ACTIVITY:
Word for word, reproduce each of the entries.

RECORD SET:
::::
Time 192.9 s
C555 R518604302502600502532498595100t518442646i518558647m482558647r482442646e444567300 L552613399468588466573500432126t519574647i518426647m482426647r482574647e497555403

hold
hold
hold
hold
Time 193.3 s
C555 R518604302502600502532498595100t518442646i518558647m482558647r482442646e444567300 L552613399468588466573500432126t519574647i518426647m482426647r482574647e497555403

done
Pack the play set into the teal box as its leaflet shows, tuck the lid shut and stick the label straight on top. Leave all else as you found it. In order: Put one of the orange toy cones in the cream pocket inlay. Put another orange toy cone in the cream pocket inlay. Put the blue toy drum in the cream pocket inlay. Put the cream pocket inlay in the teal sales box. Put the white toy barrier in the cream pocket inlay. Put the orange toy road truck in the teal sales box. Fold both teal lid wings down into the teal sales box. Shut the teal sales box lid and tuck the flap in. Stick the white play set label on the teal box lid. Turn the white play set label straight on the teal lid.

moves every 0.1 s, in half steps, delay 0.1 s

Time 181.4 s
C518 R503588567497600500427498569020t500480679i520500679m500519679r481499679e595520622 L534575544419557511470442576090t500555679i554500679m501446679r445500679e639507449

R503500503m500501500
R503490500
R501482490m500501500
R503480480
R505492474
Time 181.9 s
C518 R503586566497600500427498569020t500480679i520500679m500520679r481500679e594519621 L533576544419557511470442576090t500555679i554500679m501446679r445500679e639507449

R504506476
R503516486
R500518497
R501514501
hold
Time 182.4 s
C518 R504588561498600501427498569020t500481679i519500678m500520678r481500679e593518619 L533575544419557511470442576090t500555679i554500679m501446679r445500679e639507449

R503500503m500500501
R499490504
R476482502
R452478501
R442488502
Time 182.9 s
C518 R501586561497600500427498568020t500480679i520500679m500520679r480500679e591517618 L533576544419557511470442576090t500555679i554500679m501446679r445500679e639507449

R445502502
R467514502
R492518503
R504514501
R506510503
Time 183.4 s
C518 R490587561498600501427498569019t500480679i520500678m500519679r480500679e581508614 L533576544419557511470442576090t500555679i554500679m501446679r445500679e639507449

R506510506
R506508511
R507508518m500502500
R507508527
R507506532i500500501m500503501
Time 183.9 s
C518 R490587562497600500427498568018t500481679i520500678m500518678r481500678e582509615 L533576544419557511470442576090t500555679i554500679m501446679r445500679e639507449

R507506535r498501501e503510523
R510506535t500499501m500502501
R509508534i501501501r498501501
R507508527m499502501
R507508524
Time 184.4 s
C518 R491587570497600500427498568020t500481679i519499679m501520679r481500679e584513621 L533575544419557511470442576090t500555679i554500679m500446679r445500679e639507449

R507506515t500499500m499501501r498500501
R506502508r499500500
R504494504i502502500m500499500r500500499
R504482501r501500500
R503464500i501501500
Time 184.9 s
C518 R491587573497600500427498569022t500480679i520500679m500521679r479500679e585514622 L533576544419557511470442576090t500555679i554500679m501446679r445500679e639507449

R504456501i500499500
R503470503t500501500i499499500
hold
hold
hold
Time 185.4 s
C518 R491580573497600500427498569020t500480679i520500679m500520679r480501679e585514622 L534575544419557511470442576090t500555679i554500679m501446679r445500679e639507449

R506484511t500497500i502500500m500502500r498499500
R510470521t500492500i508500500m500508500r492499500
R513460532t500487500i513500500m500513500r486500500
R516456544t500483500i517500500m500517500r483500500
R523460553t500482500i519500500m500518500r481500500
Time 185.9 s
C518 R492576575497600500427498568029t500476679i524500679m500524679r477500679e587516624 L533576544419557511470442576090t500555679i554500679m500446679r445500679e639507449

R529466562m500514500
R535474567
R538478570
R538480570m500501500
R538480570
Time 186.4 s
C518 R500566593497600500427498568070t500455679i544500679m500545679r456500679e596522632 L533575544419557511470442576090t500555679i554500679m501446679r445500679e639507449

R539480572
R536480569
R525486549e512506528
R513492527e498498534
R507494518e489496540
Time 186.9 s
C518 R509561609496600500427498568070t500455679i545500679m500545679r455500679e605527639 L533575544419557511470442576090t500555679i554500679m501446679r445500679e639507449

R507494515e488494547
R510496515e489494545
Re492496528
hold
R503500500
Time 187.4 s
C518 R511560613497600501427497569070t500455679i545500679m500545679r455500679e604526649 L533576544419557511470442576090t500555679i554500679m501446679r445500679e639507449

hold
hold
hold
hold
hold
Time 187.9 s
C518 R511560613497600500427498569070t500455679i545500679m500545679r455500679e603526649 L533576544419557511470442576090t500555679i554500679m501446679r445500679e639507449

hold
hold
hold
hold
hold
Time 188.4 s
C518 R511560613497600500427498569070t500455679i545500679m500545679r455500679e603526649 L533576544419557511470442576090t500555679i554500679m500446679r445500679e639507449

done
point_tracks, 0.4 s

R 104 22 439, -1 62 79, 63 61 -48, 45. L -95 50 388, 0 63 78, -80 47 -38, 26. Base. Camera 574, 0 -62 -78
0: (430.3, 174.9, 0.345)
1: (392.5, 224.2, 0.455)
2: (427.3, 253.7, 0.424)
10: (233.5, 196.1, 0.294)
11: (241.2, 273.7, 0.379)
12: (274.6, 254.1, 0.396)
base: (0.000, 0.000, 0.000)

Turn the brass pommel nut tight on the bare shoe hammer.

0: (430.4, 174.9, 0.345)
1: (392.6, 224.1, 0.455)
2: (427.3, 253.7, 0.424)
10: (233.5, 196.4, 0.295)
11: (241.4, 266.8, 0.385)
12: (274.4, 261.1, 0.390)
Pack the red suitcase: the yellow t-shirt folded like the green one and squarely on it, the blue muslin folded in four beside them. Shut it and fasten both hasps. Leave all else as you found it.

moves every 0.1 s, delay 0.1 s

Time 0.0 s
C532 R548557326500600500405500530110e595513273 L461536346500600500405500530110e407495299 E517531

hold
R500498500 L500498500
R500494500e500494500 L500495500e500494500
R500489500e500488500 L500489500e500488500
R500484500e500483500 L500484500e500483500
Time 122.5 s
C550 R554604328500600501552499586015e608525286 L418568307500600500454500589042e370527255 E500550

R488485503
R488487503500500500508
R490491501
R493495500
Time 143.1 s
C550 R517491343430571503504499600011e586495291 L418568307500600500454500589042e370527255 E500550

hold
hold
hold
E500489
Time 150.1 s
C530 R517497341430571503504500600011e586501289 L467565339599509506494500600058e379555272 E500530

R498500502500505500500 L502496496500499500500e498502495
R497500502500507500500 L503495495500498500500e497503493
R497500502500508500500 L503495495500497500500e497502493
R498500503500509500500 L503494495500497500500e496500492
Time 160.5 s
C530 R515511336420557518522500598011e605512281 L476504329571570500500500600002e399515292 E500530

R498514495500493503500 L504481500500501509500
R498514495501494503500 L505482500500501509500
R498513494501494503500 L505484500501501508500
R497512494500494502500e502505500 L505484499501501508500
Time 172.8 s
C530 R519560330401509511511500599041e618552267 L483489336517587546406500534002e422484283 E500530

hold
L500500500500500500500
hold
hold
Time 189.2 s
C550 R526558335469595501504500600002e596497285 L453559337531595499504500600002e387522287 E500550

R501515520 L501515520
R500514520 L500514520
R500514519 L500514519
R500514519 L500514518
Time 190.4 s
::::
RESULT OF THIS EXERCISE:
Time 192.9 s
C555 R518604302502600502532498595100t518442646i518558647m482558647r482442646e444567300 L552613399468588466573500432126t519574647i518426647m482426647r482574647e497555403

hold
hold
hold
hold
Time 193.3 s
C555 R518604302502600502532498595100t518442646i518558647m482558647r482442646e444567300 L552613399468588466573500432126t519574647i518426647m482426647r482574647e497555403

done
Pack the play set into the teal box as its leaflet shows, tuck the lid shut and stick the label straight on top. Leave all else as you found it. In order: Put one of the orange toy cones in the cream pocket inlay. Put another orange toy cone in the cream pocket inlay. Put the blue toy drum in the cream pocket inlay. Put the cream pocket inlay in the teal sales box. Put the white toy barrier in the cream pocket inlay. Put the orange toy road truck in the teal sales box. Fold both teal lid wings down into the teal sales box. Shut the teal sales box lid and tuck the flap in. Stick the white play set label on the teal box lid. Turn the white play set label straight on the teal lid.

moves every 0.1 s, in half steps, delay 0.1 s

Time 181.4 s
C518 R503588567497600500427498569020t500480679i520500679m500519679r481499679e595520622 L534575544419557511470442576090t500555679i554500679m501446679r445500679e639507449

R503500503m500501500
R503490500
R501482490m500501500
R503480480
R505492474
Time 181.9 s
C518 R503586566497600500427498569020t500480679i520500679m500520679r481500679e594519621 L533576544419557511470442576090t500555679i554500679m501446679r445500679e639507449

R504506476
R503516486
R500518497
R501514501
hold
Time 182.4 s
C518 R504588561498600501427498569020t500481679i519500678m500520678r481500679e593518619 L533575544419557511470442576090t500555679i554500679m501446679r445500679e639507449

R503500503m500500501
R499490504
R476482502
R452478501
R442488502
Time 182.9 s
C518 R501586561497600500427498568020t500480679i520500679m500520679r480500679e591517618 L533576544419557511470442576090t500555679i554500679m501446679r445500679e639507449

R445502502
R467514502
R492518503
R504514501
R506510503
Time 183.4 s
C518 R490587561498600501427498569019t500480679i520500678m500519679r480500679e581508614 L533576544419557511470442576090t500555679i554500679m501446679r445500679e639507449

R506510506
R506508511
R507508518m500502500
R507508527
R507506532i500500501m500503501
Time 183.9 s
C518 R490587562497600500427498568018t500481679i520500678m500518678r481500678e582509615 L533576544419557511470442576090t500555679i554500679m501446679r445500679e639507449

R507506535r498501501e503510523
R510506535t500499501m500502501
R509508534i501501501r498501501
R507508527m499502501
R507508524
Time 184.4 s
C518 R491587570497600500427498568020t500481679i519499679m501520679r481500679e584513621 L533575544419557511470442576090t500555679i554500679m500446679r445500679e639507449

R507506515t500499500m499501501r498500501
R506502508r499500500
R504494504i502502500m500499500r500500499
R504482501r501500500
R503464500i501501500
Time 184.9 s
C518 R491587573497600500427498569022t500480679i520500679m500521679r479500679e585514622 L533576544419557511470442576090t500555679i554500679m501446679r445500679e639507449

R504456501i500499500
R503470503t500501500i499499500
hold
hold
hold
Time 185.4 s
C518 R491580573497600500427498569020t500480679i520500679m500520679r480501679e585514622 L534575544419557511470442576090t500555679i554500679m501446679r445500679e639507449

R506484511t500497500i502500500m500502500r498499500
R510470521t500492500i508500500m500508500r492499500
R513460532t500487500i513500500m500513500r486500500
R516456544t500483500i517500500m500517500r483500500
R523460553t500482500i519500500m500518500r481500500
Time 185.9 s
C518 R492576575497600500427498568029t500476679i524500679m500524679r477500679e587516624 L533576544419557511470442576090t500555679i554500679m500446679r445500679e639507449

R529466562m500514500
R535474567
R538478570
R538480570m500501500
R538480570
Time 186.4 s
C518 R500566593497600500427498568070t500455679i544500679m500545679r456500679e596522632 L533575544419557511470442576090t500555679i554500679m501446679r445500679e639507449

R539480572
R536480569
R525486549e512506528
R513492527e498498534
R507494518e489496540
Time 186.9 s
C518 R509561609496600500427498568070t500455679i545500679m500545679r455500679e605527639 L533575544419557511470442576090t500555679i554500679m501446679r445500679e639507449

R507494515e488494547
R510496515e489494545
Re492496528
hold
R503500500
Time 187.4 s
C518 R511560613497600501427497569070t500455679i545500679m500545679r455500679e604526649 L533576544419557511470442576090t500555679i554500679m501446679r445500679e639507449

hold
hold
hold
hold
hold
Time 187.9 s
C518 R511560613497600500427498569070t500455679i545500679m500545679r455500679e603526649 L533576544419557511470442576090t500555679i554500679m501446679r445500679e639507449

hold
hold
hold
hold
hold
Time 188.4 s
C518 R511560613497600500427498569070t500455679i545500679m500545679r455500679e603526649 L533576544419557511470442576090t500555679i554500679m500446679r445500679e639507449

done
point_tracks, 0.4 s

R 104 22 439, -1 62 79, 63 61 -48, 45. L -95 50 388, 0 63 78, -80 47 -38, 26. Base. Camera 574, 0 -62 -78
0: (430.3, 174.9, 0.345)
1: (392.5, 224.2, 0.455)
2: (427.3, 253.7, 0.424)
10: (233.5, 196.1, 0.294)
11: (241.2, 273.7, 0.379)
12: (274.6, 254.1, 0.396)
base: (0.000, 0.000, 0.000)

Turn the brass pommel nut tight on the bare shoe hammer.

0: (430.4, 174.9, 0.345)
1: (392.6, 224.1, 0.455)
2: (427.3, 253.7, 0.424)
10: (233.5, 196.4, 0.295)
11: (241.4, 266.8, 0.385)
12: (274.4, 261.1, 0.390)
Pack the red suitcase: the yellow t-shirt folded like the green one and squarely on it, the blue muslin folded in four beside them. Shut it and fasten both hasps. Leave all else as you found it.

moves every 0.1 s, delay 0.1 s

Time 0.0 s
C532 R548557326500600500405500530110e595513273 L461536346500600500405500530110e407495299 E517531

hold
R500498500 L500498500
R500494500e500494500 L500495500e500494500
R500489500e500488500 L500489500e500488500
R500484500e500483500 L500484500e500483500
Time 122.5 s
C550 R554604328500600501552499586015e608525286 L418568307500600500454500589042e370527255 E500550

R488485503
R488487503500500500508
R490491501
R493495500
Time 143.1 s
C550 R517491343430571503504499600011e586495291 L418568307500600500454500589042e370527255 E500550

hold
hold
hold
E500489
Time 150.1 s
C530 R517497341430571503504500600011e586501289 L467565339599509506494500600058e379555272 E500530

R498500502500505500500 L502496496500499500500e498502495
R497500502500507500500 L503495495500498500500e497503493
R497500502500508500500 L503495495500497500500e497502493
R498500503500509500500 L503494495500497500500e496500492
Time 160.5 s
C530 R515511336420557518522500598011e605512281 L476504329571570500500500600002e399515292 E500530

R498514495500493503500 L504481500500501509500
R498514495501494503500 L505482500500501509500
R498513494501494503500 L505484500501501508500
R497512494500494502500e502505500 L505484499501501508500
Time 172.8 s
C530 R519560330401509511511500599041e618552267 L483489336517587546406500534002e422484283 E500530

hold
L500500500500500500500
hold
hold
Time 189.2 s
C550 R526558335469595501504500600002e596497285 L453559337531595499504500600002e387522287 E500550

R501515520 L501515520
R500514520 L500514520
R500514519 L500514519
R500514519 L500514518
Time 190.4 s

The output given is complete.